While the project is only in its proposal stage, plans to convert 84th Street from one-way northbound to one-way southbound from Liberty to Atlantic Avenues and turn 89th Avenue from a two-way to a one-way street running eastbound between Woodhaven Boulevard and 97th Street have been met with resistance from residents and local civic groups.

“Both of these changes are not good for the community. They weren’t asked for by residents,” said Ed Wendell, president of the Woodhaven Residents Block Association (WRBA). “It doesn’t make very much sense, and it’s a bad change.”

Wendell said if the changes are implemented, the “symbiotic” relationship between Woodhaven and its adjacent neighborhood — Ozone Park — would suffer by the newfound difficulty that would come from traveling back and forth.

He said the 84th Street alteration would eliminate one of the main northbound entry points into Woodhaven, leaving only Woodhaven Boulevard and 76th Street as northbound roads that cross Atlantic Avenue.

“It’s like the doors of a supermarket — with the entrance and exit doors next to each other. If you close one of those doors, it’s going to cause problems. This cuts off one of the valuable entrances back into Woodhaven from Ozone Park. This is going to hurt both communities.”

Wendell also said turning 89th Avenue into a one-way street would severely inconvenience residents — some of whom would be forced to go “at least six blocks out of their way” to get home.

“In order to get home, the only way they can do it is to make this really awkward turn on Jamaica Avenue and Woodhaven Boulevard, which is congested already,” Wendell said. “That’s the move this is going to force all these people to make. These residents are not going to have a choice. It’s going to be the only way to get home.”

According to the Department of Transportation (DOT), the request to convert 89th Avenue to a one-way operation came from Community Board 9 (CB 9) in 2008 due to the narrow roadway width, coupled with parking on both sides. The westbound direction was recommended to foster the safe curbside drop-off of students, a DOT spokesperson said.

CB 9 has yet to vote on the proposal, according to District Manager Mary Ann Carey, due to “so much controversy” revolving around the issue. The board postponed the original meeting to vote on the plans in order to seek more input from the community, although Carey said CB 9 sent out notices to residents back in 2008 when she said the plans were first proposed.

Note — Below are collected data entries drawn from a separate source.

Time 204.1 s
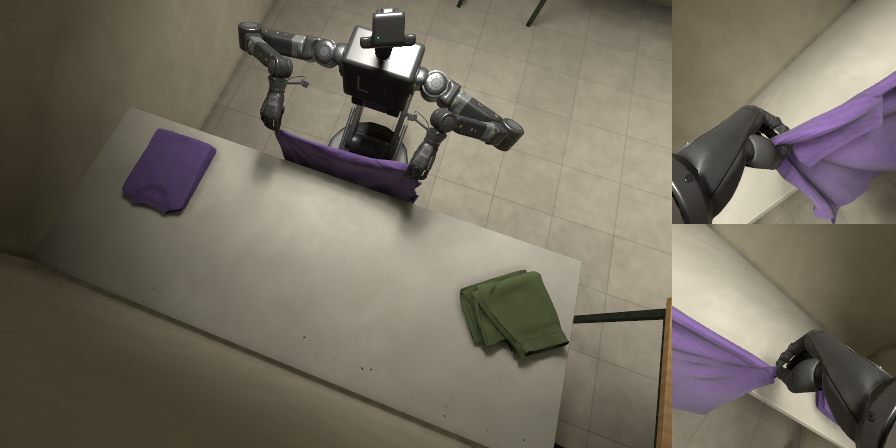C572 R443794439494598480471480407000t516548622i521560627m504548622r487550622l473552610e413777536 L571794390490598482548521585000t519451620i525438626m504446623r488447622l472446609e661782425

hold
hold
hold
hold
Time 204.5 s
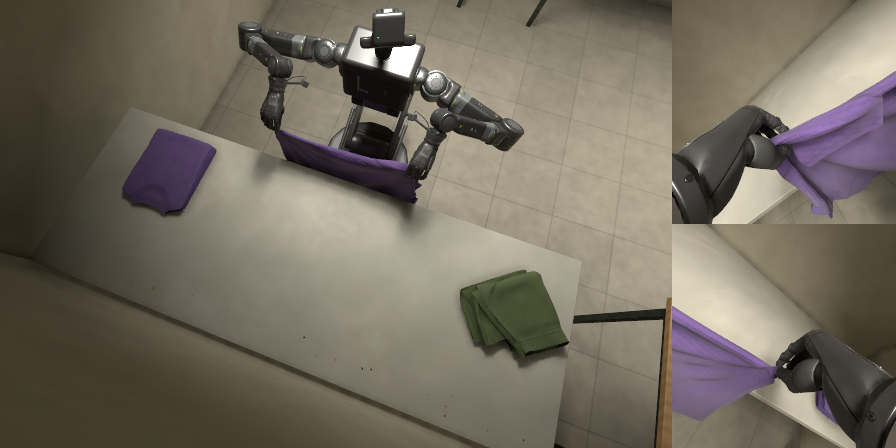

“There are so many different opinions. There are a few who are for it, but there are so very many who spoke in opposition of it. CB 9 more than likely goes with the community, but when the community is divided, it’s hard to decide,” Carey said.

The proposals will be voted on during a public hearing scheduled for February 1 at 7 p.m. at St. Elizabeth’s Church in Ozone Park.

Carey said that although feedback from the community board carries a lot of weight, the city Department of Transportation (DOT) will make the final call.